Library Collections: Document: Full Text


Communication Barriers Between The Worlds Of "Able-bodiedness" And "Disability"

From: Australian Disability Review
Creator: Irving Kenneth Zola (author)
Date: 1988
Publication: Australian Disability Review
Source: Available at selected libraries

Previous Page   Next Page   All Pages 


Page 3:

15  

My point is that in almost all the success stories that get to the public, there is a dual message. The first one is very important: that just because we have polio, cancer, or multiple sclerosis, mental illness or have limited use of our eyes, ears, mouth and limbs, our lives are not over. We can still learn, be happy, be lovers, spouses, parents, and even achieve great deeds. It is the second message which I have recently begun to abhor. It states that if a Franklin Delano Roosevelt or a Wilma Rudolph could OVERCOME their disability, so could and should all. And if we fail, it's our problem, our personality, our weakness. And all this further masks what chronic illness and disability are all about. For our lives or even our adaptations do not centre around one single activity or physical achievement but around many individual and complex ones. Our daily living is not filled with dramatic accomplishments but with mundane ones. And most of all, our physical difficulties are not temporary ones to be overcome once-and-for-all but ones we must face again and again for the rest of our lives. That's what chronic means!

On The Story To Be Told
16  

Now, this great achievement syndrome effects not only the general public but also the achievers. We are paid the greatest of compliments when someone tells us 'You know, I never think of you as handicapped'. And we gladly accept it. We are asked, 'How did you make it against such great odds?'. And we answer the question. And yet in both the accepting and the answering we further distance ourselves from the problems of having a disability. In a sense they become both emotionally and cognitively inaccessible.
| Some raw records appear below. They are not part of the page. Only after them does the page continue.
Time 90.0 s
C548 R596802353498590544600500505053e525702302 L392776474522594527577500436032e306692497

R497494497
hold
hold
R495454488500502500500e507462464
I am not using these words lightly. I do indeed mean emotionally and cognitively inaccessible.

17  

Let me illustrate with a personal example. I do a great deal of long-distance travelling and, as such, often find my jet flight located on the furthest runway from the entrance. Adjusting to this, I ordinarily allow myself an extra twenty to thirty minutes to get there. I regarded this for most of my life as a minor inconvenience. And if perchance you had asked me then if I experienced any undue tiredness or avoidable soreness, I would have firmly and honestly answered, 'No'. But in 1977, a new 'consciousness' altered all this (Zola 1982). Piqued at why I should continue to inconvenience myself I began to regularly use a wheelchair for all such excursions. I thought that the only surprise I would encounter would be the dubious glances of other passengers, when, after reaching my destination, I would rise unassisted and walk briskly away. In fact I was occasionally regarded as if I had in some way 'cheated'. Much more disconcerting, however, was that I now arrived significantly more energetic, more comfortable, freer from cramps and leg sores than in my previous decades of travelling. The conclusion I drew was inevitable. I had always been tired, uncomfortable, cramped and sore after a long journey. But with no standard of comparison, these feelings were incorporated into the cognitive reality of what travelling was for me. I did not 'experience' the tiredness and discomfort. They were cognitively inaccessible.

18  

What I am contending is shockingly simple. The very process of successful adaptation not only involves divesting ourselves of any identification with having a disability, but also denying the uncomfortable features of that life. To not do so might have made our success impossible! But this process had a cost. One may accept and forget too much.

19  

The experience of having a disability need not, however, be as isolating as it once was. There is a movement of people with disabilities to reclaim their rights (Scotch 1984). People with various disabilities now see that they have much in common both with each other (Harris 1986) and with other minority groups (Hahn 1985). We realize that we can take greater control and care over our lives and our health.

20  

This talk has presented one set of experiences and concerns. I am sure the specific details and hardships of having a disability vary from person to person. But not the core problem. The story is inevitably difficult to both hear and tell. To the teller, it is especially hard to acknowledge. Indeed, to even think of the world in such a realistic, paranoid way might make it too depressing a reality to tolerate. As such, the only defense, the only way to live for far too long has been to deny it. But then it becomes socially invisible to all. We are sadly left as Slater (1970) has articulated: both those with physical disabilities and those without, all are deprived of the very knowledge, skill, resources, and motivation necessary to promote change.

References
21  

Dubos, R. J. (1961), Mirage of Health: Utopias, Progress and Biological Change, Doubleday, New York (quote is from flyleaf).

22  

Goffman, E. (1963), Stigma: Notes on Management of Spoiled Identity, Prentice-Hall, Englewood Cliffs, NJ, pp. 105-235.

23  

Hahn, H. (1985), 'Disability Policy and the Problem of Discrimination', American Behavioural Scientist, Vol. 28, pp. 293-318.